This Agreement, applies to all users on the Techchak platform (The platform) irrespective of license and intent.
Customer and Techchak are parties to this agreement and any associated amendments, under which customer obtains, perform, or execute services on the platform. Users voluntarily agrees to the terms below:
This applies where users enter the platform for whatever reasons whatsoever. This includes where Techchak processes personal data as a processor or sub-processor as applicable, on behalf of customer. This agreement further applies with regards to any individual or business that uses the platform for any reason including but not limited to individual or group projects, reviews, mentoring, hiring, apprenticeship, and so on.
The Managed Services to be provided by Techchak and the platform are as follows:
Techchak warrants that its personnel performing managed services have the necessary knowledge, skills, experience, and qualification to perform the services mentioned above and the services will be performed in a professional manner in accordance with generally accepted industry standards. If any material portion of the services do not conform to the foregoing warranty the aggrieved party must within twenty (20) days of completion of the services notify Techchak and allow for it re-perform the nonconforming services in a manner that is timely in light of the circumstances. Techchak is not responsible for nonconformities arising from inaccurate or incomplete data or information provided by any customer or third party, or for failures or delays arising from lack of cooperation.
During the period for which the applicable service fee has been paid, Techchak will provide services in accordance with its prevailing service level agreements, provided that during the initial duration of the services described, there shall be no changes to the service level agreement which diminishes the substance of such agreement without the consent of the party impacted by such change.
Techchak’s products are limited to all services provided and available on the platform including, but not limited to the pertinent user documentation, the periodic updates, error corrections, enhancements, and new releases or access provided on the platform. The platform is owned and operated by Techchak and or its licensors.
In consideration of the fees paid by individuals or entities, and subject to the terms and conditions of this agreement, Techchak grants in exchange for payment a nonexclusive, nontransferable license to use the platform and all related software for the specific purpose intended, and for the time period specified in any applicable order only for the paying individual and/or entity’s operations and benefit. All parties granted license after payment must implement appropriate safeguards and controls to prevent unauthorized use of the platform and loss or disclosure of the license. A license does not grant any party the authority to copy, modify, transfer, or distribute any information, material, project, or ideas on the platform; and further does not grant the authority to sublicense, rent, lease, or sue the platform in a service bureau, on-line or time-sharing environment.
THE REMEDIES AND WARRANTIES IN THIS AGREEMENT ARE EXCLUSIVE AND REPLACE ALL OTHER REMEDIES AND WARRANTIES, EXPRESS OR IMPLIED, INCLUDING IMPLIED WARRANTIES OF MERCHANTABILITY AND FITNESS FOR A PARTICULAR PURPOSE.

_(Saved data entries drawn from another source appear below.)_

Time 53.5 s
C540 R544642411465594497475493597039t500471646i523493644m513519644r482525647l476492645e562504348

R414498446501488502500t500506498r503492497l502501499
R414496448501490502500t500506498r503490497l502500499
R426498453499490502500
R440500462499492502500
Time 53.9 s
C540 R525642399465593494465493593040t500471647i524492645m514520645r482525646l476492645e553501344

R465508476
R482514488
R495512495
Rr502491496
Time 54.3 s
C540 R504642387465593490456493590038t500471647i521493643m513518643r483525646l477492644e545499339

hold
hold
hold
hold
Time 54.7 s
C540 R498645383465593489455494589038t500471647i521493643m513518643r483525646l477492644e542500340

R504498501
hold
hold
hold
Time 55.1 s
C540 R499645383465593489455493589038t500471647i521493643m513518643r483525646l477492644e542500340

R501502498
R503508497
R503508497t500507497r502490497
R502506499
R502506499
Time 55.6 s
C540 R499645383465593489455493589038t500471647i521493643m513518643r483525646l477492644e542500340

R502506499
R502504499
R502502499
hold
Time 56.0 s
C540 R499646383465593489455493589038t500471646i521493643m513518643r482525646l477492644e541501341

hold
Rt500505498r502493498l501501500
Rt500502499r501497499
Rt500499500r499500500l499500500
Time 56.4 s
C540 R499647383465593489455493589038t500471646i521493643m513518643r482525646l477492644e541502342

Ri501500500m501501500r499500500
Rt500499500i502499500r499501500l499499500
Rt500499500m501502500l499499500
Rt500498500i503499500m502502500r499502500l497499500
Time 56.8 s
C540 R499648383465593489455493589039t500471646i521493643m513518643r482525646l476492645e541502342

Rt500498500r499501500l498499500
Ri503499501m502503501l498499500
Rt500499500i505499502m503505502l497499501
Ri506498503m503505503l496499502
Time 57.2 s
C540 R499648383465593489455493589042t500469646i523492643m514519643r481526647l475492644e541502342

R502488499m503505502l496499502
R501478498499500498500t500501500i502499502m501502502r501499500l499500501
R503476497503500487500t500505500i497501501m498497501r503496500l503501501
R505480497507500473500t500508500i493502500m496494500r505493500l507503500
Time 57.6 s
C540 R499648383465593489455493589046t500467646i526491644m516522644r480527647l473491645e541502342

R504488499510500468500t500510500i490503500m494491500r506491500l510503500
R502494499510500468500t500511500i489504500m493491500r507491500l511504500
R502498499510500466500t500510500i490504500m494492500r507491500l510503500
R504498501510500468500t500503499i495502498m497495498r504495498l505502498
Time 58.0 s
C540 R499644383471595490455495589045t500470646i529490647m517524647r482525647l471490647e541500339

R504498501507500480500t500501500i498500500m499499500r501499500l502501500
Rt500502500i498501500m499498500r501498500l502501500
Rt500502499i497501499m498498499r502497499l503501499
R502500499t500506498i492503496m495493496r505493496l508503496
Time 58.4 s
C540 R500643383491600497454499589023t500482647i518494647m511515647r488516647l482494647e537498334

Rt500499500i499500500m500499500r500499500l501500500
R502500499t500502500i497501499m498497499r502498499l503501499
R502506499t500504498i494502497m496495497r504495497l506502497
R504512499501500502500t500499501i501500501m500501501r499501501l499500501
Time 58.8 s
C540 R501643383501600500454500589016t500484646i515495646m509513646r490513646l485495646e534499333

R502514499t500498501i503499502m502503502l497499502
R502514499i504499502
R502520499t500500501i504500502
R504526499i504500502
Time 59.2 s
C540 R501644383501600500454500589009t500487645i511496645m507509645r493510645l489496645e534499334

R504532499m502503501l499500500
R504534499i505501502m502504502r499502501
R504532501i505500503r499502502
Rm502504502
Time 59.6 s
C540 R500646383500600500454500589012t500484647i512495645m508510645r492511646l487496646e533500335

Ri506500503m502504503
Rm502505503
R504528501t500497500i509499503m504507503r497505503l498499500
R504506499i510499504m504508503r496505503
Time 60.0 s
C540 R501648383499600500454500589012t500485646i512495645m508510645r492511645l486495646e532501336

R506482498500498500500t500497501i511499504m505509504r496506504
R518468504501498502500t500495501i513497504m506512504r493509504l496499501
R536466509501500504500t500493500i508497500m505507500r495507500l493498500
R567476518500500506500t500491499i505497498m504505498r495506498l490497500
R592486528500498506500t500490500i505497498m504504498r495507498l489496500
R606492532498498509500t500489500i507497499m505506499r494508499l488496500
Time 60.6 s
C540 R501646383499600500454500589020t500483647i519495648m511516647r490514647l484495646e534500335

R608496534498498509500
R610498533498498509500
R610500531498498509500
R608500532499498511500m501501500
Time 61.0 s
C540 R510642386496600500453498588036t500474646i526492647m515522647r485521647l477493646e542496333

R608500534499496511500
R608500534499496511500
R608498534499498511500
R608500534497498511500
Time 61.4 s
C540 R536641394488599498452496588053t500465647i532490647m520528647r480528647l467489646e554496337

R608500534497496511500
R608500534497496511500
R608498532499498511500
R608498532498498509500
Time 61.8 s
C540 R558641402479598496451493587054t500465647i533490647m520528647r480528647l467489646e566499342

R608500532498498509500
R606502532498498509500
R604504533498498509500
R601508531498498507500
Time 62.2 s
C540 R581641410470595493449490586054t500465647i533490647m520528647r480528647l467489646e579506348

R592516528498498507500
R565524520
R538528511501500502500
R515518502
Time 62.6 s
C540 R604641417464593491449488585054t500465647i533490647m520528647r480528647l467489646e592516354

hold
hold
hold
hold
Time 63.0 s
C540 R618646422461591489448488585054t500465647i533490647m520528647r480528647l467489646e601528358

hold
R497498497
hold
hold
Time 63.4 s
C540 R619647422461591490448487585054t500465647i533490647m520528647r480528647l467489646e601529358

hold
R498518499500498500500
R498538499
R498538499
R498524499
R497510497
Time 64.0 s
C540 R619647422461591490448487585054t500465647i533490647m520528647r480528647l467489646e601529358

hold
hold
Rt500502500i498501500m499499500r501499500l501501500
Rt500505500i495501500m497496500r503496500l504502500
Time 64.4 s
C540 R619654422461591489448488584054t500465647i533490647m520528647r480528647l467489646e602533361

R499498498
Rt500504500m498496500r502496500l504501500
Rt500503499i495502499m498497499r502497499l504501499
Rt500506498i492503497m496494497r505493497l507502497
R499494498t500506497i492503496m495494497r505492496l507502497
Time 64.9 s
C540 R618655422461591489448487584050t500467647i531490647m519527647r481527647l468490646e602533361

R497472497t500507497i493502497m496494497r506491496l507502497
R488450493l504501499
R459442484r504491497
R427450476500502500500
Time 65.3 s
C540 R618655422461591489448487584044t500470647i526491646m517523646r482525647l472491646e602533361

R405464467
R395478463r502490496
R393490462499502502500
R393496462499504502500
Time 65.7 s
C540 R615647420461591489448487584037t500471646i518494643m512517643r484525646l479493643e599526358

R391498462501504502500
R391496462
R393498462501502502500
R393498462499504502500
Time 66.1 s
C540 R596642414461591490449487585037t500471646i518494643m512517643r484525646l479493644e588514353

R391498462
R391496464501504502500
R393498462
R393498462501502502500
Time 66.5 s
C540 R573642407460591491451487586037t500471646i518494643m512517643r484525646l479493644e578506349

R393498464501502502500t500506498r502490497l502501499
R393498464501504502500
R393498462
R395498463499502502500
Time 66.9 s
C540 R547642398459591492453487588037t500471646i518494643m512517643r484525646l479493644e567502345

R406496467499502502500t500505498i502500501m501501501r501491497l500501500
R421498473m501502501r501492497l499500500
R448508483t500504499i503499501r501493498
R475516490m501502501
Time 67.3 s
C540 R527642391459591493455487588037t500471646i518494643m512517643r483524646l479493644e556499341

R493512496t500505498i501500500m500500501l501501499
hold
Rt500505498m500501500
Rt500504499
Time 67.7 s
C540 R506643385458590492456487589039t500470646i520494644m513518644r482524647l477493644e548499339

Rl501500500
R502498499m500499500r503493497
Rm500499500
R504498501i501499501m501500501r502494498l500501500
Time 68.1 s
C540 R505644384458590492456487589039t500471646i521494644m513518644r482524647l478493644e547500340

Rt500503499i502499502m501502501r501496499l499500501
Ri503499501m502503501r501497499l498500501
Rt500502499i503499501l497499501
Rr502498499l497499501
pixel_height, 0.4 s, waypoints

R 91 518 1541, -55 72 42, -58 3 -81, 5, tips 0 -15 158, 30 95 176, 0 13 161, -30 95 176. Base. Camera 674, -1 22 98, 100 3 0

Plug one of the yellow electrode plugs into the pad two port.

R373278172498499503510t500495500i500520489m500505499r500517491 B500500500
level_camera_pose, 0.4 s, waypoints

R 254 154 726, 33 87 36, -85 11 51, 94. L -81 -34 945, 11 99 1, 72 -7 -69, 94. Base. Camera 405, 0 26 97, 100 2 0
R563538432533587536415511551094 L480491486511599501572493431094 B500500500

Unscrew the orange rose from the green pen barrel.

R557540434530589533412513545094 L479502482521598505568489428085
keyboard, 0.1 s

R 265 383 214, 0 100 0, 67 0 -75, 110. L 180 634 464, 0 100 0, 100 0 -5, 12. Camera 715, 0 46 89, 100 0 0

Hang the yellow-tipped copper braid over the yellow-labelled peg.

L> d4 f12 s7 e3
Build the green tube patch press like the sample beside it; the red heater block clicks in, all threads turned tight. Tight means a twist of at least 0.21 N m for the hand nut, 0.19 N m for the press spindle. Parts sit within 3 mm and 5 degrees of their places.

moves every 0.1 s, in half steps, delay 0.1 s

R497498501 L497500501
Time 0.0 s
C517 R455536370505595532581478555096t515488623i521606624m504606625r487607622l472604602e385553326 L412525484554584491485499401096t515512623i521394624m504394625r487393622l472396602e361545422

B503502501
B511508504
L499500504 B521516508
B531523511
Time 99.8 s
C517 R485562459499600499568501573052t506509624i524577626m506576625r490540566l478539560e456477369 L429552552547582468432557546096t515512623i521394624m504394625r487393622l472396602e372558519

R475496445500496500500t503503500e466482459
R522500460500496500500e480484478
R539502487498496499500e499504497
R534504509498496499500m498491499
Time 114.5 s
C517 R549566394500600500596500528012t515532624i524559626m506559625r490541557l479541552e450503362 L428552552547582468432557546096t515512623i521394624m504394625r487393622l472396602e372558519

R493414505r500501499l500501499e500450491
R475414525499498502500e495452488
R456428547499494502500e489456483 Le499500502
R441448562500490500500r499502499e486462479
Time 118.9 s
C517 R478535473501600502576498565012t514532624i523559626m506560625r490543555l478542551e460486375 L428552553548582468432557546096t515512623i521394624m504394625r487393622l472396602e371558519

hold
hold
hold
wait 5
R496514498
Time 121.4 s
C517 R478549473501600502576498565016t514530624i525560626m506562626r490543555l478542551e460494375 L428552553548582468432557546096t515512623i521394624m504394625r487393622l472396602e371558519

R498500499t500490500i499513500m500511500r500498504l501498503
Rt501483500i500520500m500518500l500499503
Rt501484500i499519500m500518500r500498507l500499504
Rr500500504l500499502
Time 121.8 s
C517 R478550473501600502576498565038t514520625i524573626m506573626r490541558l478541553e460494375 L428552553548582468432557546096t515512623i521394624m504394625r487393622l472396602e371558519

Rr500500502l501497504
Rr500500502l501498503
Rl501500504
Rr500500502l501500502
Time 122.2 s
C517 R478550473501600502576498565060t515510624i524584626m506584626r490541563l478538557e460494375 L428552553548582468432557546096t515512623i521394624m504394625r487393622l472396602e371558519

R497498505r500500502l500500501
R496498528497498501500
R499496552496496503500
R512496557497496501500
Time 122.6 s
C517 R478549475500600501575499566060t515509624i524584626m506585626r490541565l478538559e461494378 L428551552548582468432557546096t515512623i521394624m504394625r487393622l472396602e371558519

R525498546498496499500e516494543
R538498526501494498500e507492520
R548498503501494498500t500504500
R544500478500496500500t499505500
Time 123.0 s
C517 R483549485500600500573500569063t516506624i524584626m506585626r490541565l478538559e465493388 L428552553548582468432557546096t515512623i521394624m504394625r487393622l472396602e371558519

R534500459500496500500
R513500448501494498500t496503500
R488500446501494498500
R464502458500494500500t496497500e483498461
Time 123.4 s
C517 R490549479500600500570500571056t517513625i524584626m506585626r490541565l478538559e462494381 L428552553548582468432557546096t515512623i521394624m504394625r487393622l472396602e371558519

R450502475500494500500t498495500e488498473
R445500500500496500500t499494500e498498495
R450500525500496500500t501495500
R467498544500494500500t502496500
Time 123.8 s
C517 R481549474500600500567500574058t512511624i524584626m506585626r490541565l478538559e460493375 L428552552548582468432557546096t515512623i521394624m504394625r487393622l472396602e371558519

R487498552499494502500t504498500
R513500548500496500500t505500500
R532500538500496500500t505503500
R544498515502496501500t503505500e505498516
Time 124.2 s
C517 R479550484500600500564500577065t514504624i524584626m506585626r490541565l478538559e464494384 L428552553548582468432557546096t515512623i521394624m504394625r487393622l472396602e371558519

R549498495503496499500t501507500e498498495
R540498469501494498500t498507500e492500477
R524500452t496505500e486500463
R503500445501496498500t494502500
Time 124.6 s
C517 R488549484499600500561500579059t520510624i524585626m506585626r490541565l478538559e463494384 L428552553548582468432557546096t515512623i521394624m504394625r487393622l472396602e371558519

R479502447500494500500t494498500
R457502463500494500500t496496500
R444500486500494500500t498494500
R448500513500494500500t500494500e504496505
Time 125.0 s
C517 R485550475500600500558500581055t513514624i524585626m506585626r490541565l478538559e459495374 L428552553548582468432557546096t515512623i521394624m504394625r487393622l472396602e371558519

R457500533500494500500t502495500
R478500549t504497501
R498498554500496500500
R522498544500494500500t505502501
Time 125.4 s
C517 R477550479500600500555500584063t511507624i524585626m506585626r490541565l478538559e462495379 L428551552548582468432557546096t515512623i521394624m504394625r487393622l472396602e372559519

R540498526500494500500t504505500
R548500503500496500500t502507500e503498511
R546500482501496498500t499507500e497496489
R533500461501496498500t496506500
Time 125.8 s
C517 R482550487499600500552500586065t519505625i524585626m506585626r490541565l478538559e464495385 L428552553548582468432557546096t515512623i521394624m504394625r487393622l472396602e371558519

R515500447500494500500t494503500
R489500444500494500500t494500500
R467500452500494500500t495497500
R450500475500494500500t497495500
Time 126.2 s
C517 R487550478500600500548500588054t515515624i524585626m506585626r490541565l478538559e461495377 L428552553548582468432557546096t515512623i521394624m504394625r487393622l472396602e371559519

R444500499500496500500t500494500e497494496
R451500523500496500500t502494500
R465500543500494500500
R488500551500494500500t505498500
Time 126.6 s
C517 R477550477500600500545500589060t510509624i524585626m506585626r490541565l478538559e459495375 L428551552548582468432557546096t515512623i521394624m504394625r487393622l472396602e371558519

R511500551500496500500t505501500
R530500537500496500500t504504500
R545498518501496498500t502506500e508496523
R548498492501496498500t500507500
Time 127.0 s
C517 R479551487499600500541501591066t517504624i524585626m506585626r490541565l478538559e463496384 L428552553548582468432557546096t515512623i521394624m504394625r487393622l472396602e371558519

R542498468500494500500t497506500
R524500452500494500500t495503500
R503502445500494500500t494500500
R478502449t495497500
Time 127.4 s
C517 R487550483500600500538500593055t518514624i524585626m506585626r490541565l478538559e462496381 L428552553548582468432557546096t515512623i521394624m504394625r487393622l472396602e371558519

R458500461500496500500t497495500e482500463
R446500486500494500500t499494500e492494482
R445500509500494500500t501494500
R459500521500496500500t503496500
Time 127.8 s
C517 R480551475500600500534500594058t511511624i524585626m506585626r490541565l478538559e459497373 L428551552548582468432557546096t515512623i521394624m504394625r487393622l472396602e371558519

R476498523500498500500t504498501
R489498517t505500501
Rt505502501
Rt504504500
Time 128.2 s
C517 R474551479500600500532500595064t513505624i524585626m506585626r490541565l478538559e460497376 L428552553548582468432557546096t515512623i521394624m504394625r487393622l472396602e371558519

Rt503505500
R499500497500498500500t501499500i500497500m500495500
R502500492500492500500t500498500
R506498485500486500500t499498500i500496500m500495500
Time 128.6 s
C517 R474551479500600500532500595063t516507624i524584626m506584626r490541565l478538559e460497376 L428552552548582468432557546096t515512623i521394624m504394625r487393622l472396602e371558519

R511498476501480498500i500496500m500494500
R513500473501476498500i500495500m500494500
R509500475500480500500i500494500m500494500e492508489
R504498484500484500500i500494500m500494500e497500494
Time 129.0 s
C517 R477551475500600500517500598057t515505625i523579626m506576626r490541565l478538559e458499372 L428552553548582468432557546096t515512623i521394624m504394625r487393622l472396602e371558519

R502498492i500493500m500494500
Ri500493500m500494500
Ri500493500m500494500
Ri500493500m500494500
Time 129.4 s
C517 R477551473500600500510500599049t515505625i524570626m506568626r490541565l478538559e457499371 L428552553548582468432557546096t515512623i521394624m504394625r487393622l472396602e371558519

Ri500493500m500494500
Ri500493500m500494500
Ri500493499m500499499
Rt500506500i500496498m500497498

Customer data, as used in this agreement, means information that is disclosed in the platform by any customer in connection with the provision of the services, and that is processed, prepared, accessed, used, aggregated, or generated, or any combination thereof, in connection with the performance of the services.
All undisputed amounts are due and payable at the time of the agreement and/or within 30 days of receipt of invoice. Prices, fees, and other charges are set forth herein and are exclusive of taxes. If any authority imposes a tax, including sales, use, withholding, value added, or other taxes, duty, levy, or fee upon products or third-party products affiliated with Techchak managed services under this agreement, the customer agrees to pay the amount as specified in the invoice or supply sufficient exemption documentation.
Neither party is responsible for failure to fulfill any obligation due to causes beyond its control, provided the party seeking the benefit of this subsection uses its commercially reasonable best effort to perform.
This agreement is governed by the laws of the State of Maryland, excluding conflict of law rules. The United Nations Convention on Contracts for the International Sale of Goods and/or Services will not apply to this agreement in any capacity.
All notices under this agreement must be in writing and will be effective when delivered by mail, email, facsimile, or any other means with confirmation of receipt, to the address specified or such other address as the parties may designate by notice from time to time.
This agreement constitutes the complete and exclusive agreement between the parties regarding its subject matter and superseded any prior oral or written proposals, correspondence, representations, warranties and communications, including any shrink wrap or click wrap terms and conditions. Techchak reserves the right to modify this agreement at any time and for any reason with or without prior notice to the users. In the event any provision of this agreement or portions thereof are held to be invalid or unenforceable, the remainder of this agreement will remain in full force and effect.